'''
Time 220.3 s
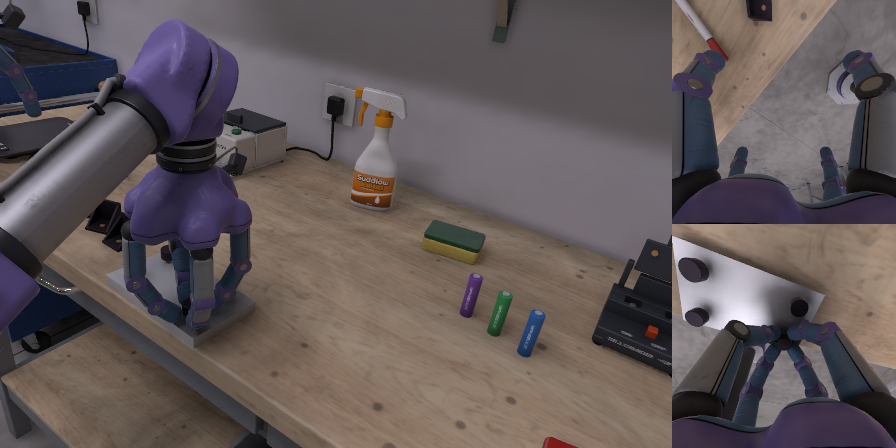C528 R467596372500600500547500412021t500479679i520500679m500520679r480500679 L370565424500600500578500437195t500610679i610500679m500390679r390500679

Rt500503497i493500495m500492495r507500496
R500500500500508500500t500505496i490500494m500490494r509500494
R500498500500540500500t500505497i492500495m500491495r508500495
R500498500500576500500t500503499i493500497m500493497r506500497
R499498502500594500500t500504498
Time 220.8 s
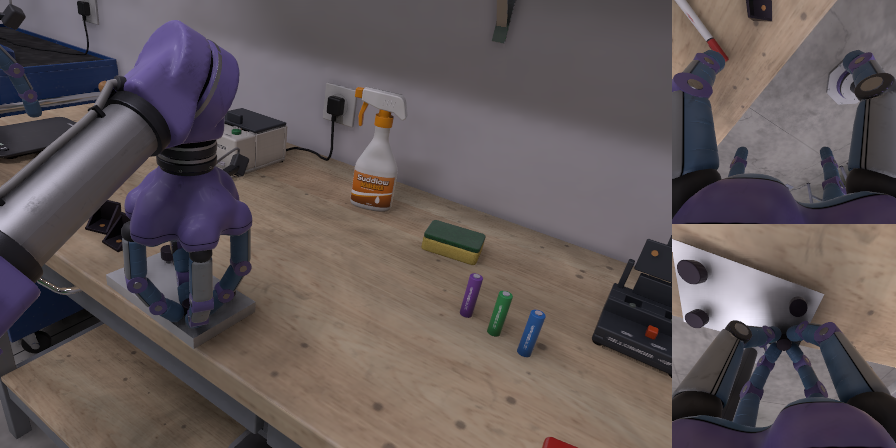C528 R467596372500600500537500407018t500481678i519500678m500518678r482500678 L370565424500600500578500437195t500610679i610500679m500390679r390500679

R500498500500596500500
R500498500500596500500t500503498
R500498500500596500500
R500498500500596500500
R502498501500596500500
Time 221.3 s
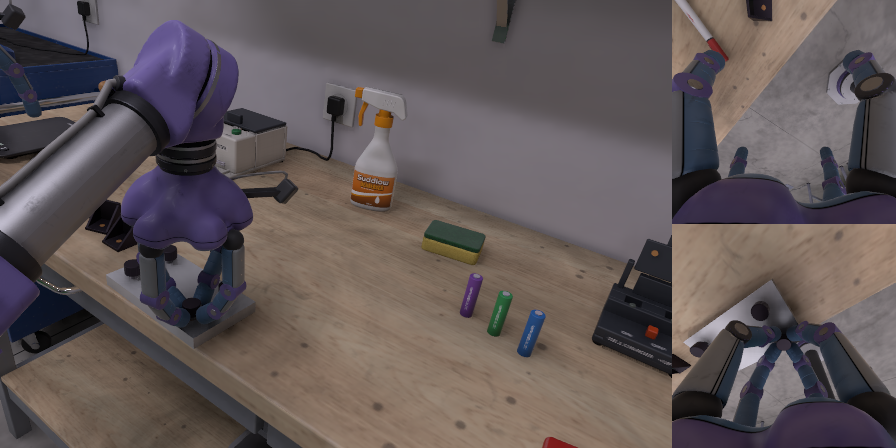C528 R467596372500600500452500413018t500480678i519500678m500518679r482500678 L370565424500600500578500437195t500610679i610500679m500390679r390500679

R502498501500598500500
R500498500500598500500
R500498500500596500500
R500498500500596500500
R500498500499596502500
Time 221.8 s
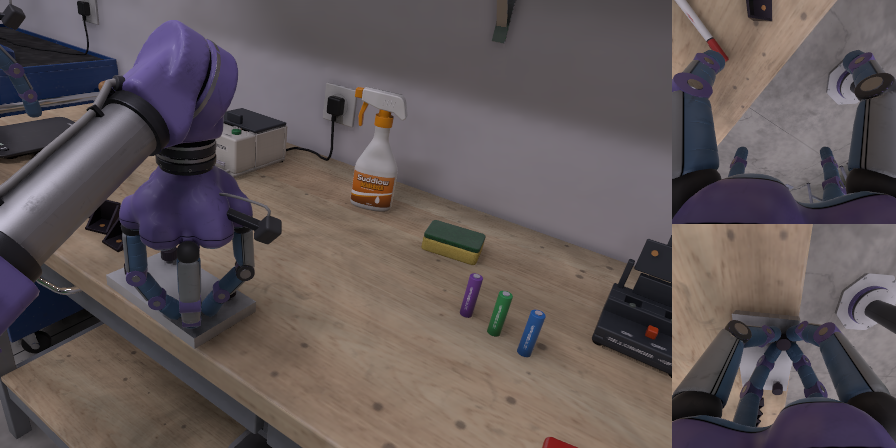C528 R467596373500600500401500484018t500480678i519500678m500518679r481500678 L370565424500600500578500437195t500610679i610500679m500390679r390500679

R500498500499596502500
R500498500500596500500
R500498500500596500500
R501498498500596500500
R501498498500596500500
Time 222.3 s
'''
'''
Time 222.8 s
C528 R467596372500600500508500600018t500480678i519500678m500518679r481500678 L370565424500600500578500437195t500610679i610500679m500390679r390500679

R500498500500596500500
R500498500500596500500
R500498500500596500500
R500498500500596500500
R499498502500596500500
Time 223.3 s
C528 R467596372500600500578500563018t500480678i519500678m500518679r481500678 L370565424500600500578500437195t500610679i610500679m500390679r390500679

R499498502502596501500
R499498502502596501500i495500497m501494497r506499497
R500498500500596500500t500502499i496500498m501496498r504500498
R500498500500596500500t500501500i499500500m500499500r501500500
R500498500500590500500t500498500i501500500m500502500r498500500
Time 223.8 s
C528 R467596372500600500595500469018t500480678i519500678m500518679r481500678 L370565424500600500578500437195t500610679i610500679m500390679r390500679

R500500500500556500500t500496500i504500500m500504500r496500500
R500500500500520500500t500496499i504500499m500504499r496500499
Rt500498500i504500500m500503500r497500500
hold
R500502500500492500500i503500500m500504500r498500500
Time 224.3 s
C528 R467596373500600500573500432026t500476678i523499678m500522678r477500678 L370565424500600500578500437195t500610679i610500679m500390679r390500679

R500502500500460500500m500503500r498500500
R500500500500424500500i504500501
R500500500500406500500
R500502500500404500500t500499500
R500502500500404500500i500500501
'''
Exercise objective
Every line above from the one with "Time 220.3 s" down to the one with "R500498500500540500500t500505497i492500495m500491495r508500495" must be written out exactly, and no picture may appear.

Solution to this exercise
Time 220.3 s
C528 R467596372500600500547500412021t500479679i520500679m500520679r480500679 L370565424500600500578500437195t500610679i610500679m500390679r390500679

Rt500503497i493500495m500492495r507500496
R500500500500508500500t500505496i490500494m500490494r509500494
R500498500500540500500t500505497i492500495m500491495r508500495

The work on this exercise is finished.